E-mails exigem cuidados específicos para que sirvam como prova, por Marcelo Stopanovski

Enviado por José Carlos Lima

Artigo publicado em setembro de 2015.

no ConJur

E-mails exigem cuidados específicos para que sirvam como prova

por Marcelo Stopanovski

Já é comum que processos jurídicos utilizem uma mensagem de correio eletrônico como meio de prova. Seja sobre um contrato trocado pelo e-mail e as manifestações expressas de vontade entre as partes nas mensagens que o discutem ou como elemento cabal da existência de uma fraude interna em uma empresa ou uma licitação, o e-mail é sem dúvida um instrumento de prova.

Então basta salvar o e-mail como PDF e dar upload no processo eletrônico e tudo certo? Com a devida ressalva aos especialistas por deixar de lado procedimentos mais aprofundados, algumas considerações gerais são necessárias antes de simplesmente responder não a esta pergunta.

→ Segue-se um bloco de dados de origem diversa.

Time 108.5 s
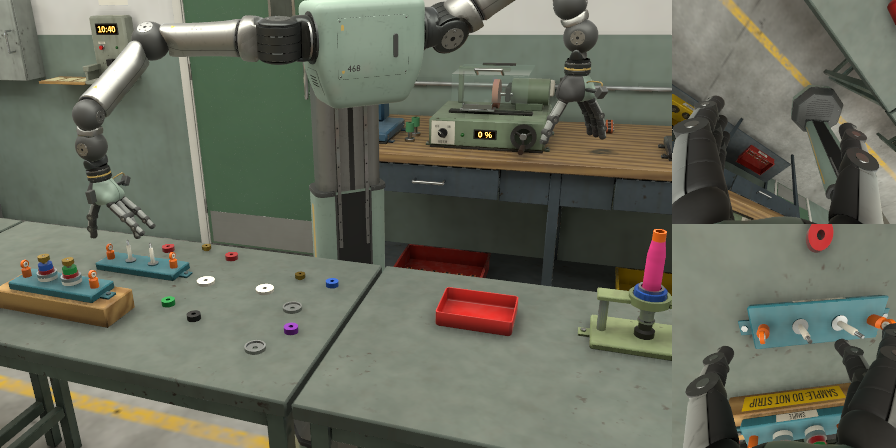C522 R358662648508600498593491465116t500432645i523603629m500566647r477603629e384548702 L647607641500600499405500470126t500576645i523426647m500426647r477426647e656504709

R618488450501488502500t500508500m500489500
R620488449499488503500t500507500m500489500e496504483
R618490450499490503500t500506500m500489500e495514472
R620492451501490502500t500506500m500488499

Assim como um papel impresso pode ser válido como documento apenas após uma perícia, a validação de um e-mail como prova não pode ser feita pela análise de um papel com a mensagem impressa. Uma mensagem de e-mail não serve como prova válida antes de uma perícia que garanta algumas características mínimas de sua validade.

Um e-mail somente será uma prova documental, com validade intrínseca, se atender as seguintes características:

  • Autenticidade. Possibilidade de validação da chave geradora com base em uma chave pública;
  • Confidencialidade. O emissor possui chave pessoal e registrada em uma cadeia de autenticação;
  • Integridade. A alteração de um bit sequer na mensagem resulta em uma incompatibilidade com as chaves;
  • Irretratabilidade. O emissor não pode negar que aplicou a assinatura à mensagem.

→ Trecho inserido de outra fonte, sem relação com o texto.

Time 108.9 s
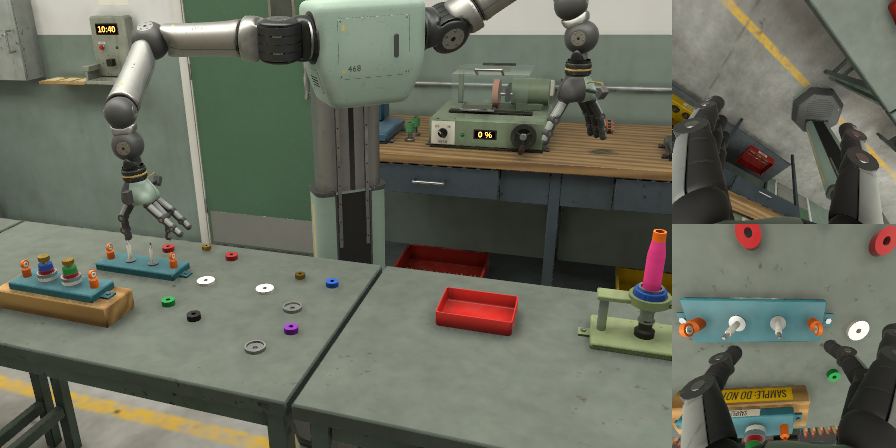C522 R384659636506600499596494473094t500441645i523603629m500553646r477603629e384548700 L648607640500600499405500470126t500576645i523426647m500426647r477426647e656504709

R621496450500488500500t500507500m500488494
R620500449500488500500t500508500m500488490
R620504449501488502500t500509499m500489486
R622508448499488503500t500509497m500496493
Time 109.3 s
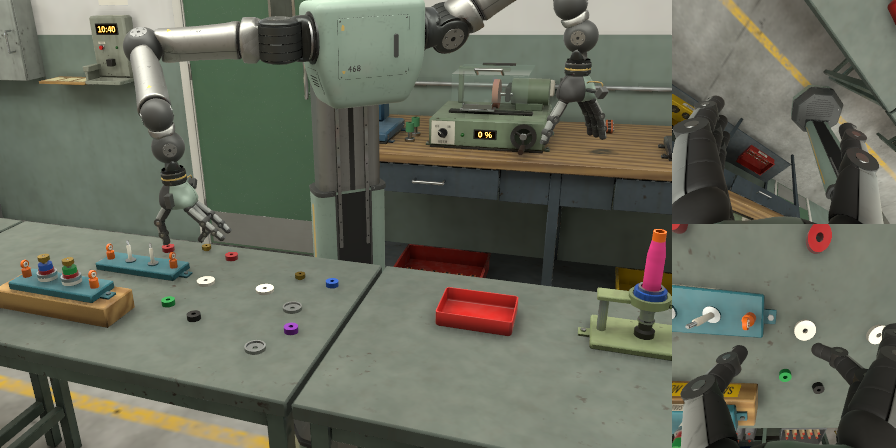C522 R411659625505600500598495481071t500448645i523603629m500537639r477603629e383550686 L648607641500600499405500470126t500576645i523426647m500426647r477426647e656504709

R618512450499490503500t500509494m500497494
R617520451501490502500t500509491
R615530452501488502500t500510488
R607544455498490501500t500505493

Ou seja, um e-mail é uma prova inerentemente considerável somente se for assinado eletronicamente, a exemplo da assinatura do magistrado em um processo eletrônico conferindo características de documento eletrônico para o despacho.

Quando este não for o caso, as mensagens devem ser periciadas para atestarem suas características de prova jurídica. Em princípio a perícia deve validar:

  • O arquivo da mensagem em si, verificando origem, destino, data, hora e conteúdo;
  • A cadeia de custódia da mensagem, validando a não contaminação do valor jurídico da prova, verificando especialmente autorizações e garantia de integridade das informações custodiadas.

A cadeia de custódia é especialmente relevante para os casos de informações em meio digital, dada a facilidade de alteração dos conteúdos sem rastros aferíveis.

Somente será possível equacionar a validade da mensagem se, além do acesso ao arquivo da mensagem que foi impressa, for seguida a sequência de atos que levaram à aquisição da informação. Desde a coleta na máquina, no servidor ou no provedor até a posse do arquivo pela parte.

Quando se trata de mensagem originada diretamente de provedores de aplicação na Internet (webmail), a exemplo do Gmail do Google ou Hotmail da Microsoft e dos nacionais Terra ou UOL, conseguidas por meio de quebras judiciais de sigilo telemático, tem-se que cada mensagem pode estar dentro de um conjunto de mensagens.

Os conjuntos de mensagens podem ser enviados pelo próprio provedor de aplicação responsável pelo domínio do e-mail, colhendo a caixa de e-mails por completo. Os provedores de aplicação de e-mails na Internet são acostumados a este procedimento, nos EUA a Microsoft até cobra para fornecer estes dados aos investigadores, conforme indicado nos vazamentos da NSA efetuados pelo ex-agente Snowden.

O conjunto pode também ser adquirido em uma busca e apreensão no servidor alvo ou pode ser providenciado pela própria parte interessada.

Em todos estes procedimentos para que cada conjunto adquira a segurança necessária visando sua utilidade como prova jurídica é necessário que seja garantido que o que foi colhido corresponda exatamente ao que está disponível para o juízo e as partes.

A tecnologia no estado da arte para que tal garantia seja dada é muito semelhante em funcionamento à própria assinatura eletrônica. No momento da coleta utiliza-se um algoritmo de hash (MD5, RDS por exemplo) para gerar uma chave de validação do conjunto de mensagens disponibilizadas. Esta chave é utilizada pelo juízo e pelas partes para conferir se as informações que estão sendo acessadas formam alteradas em algum momento depois da coleta na origem.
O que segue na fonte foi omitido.